Such a type would also have different endianness handling and the resulting buffer
would be garbage.


To fix that issue, I propose to expose the following to userspace:
1. The binary representation type (unsigned long[] in cpumask case).
2. An (ordered list of) semantic type that may or may not be the same as 1.

Type (1) can be used to guarantee correct handling of endianness and a reasonable
default display, while (2) allows any sort of fancy interpretation, all that while preserving
forward compatibility. For cpumask, this would give:
1. unsigned long []
2. bitmask, cpumask

A consumer could know about bitmask as they are likely used in multiple places,
but not about cpumask specifically (e.g. assuming cpumask is a type recently introduced).
Displaying as a list of bits set in the mask would already allow proper formatting, and
knowing it's actually a cpumask can allow fancier behaviors.

From an event format perspective, this could preserve reasonable backward compat
by simply adding another property:

field:__data_loc unsigned long[] mask; offset:36; size:4; signed:0; semantic_type:bitmask,cpumask;

By default, "semantic_type" would simply have the same value as the normal type.

The problem with the above is that it adds a new field, and I have to check
if that doesn't break existing tooling.

Yes, I was hesitating to propose that as well. I think it would be reasonable to allow for this
sort of extension in man trace.dat in the future but maybe that's something for version 8.
In my implementation I parse that to a map anyway, so unknown properties will simply be ignored.

Another possibility is that I can add parsing to the format that is exposed
to user space and simply s/__cpumask *[]/__cpumask[]/

Which will get rid of the pointer array of cpu masks.

My main concern is if the item size info becomes available in the future as a field property,
we won't be able to make dynamic arrays of opaque types if the array notation is
already taken for single items.

I believe we already have opaque type arrays.

And the current libtraceevent allows for plugins that will override the
print-fmt parsing to allow for the plugin to know how to parse it properly.
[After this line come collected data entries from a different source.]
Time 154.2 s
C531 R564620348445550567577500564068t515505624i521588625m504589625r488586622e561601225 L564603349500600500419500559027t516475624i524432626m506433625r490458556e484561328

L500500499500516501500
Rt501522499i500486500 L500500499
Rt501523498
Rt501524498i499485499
So really ideally we want "__data_loc cpumask" and not "__data_loc cpumask[]", as the latter is an
array of cpumasks, and the former a single one. Or maybe something like "__data_loc SINGLE_cpumask[]".

The [] just means that the size is not defined, and that current tools will
parse it correctly, even if it does not know what cpumask is.

An array of cpumask_t is redundant, as it really becomes one bigger
cpumask_t.

It's not. A list of 21 CPU affinity masks in a system with 5 CPUs is definitely not the same thing as one mask
of size 105. Yes they are isomorphic but so is a task's comm (15 char * 7 bits = 105 bits). We are trying to
express what the data represent, not merely the amount of info required to encode them.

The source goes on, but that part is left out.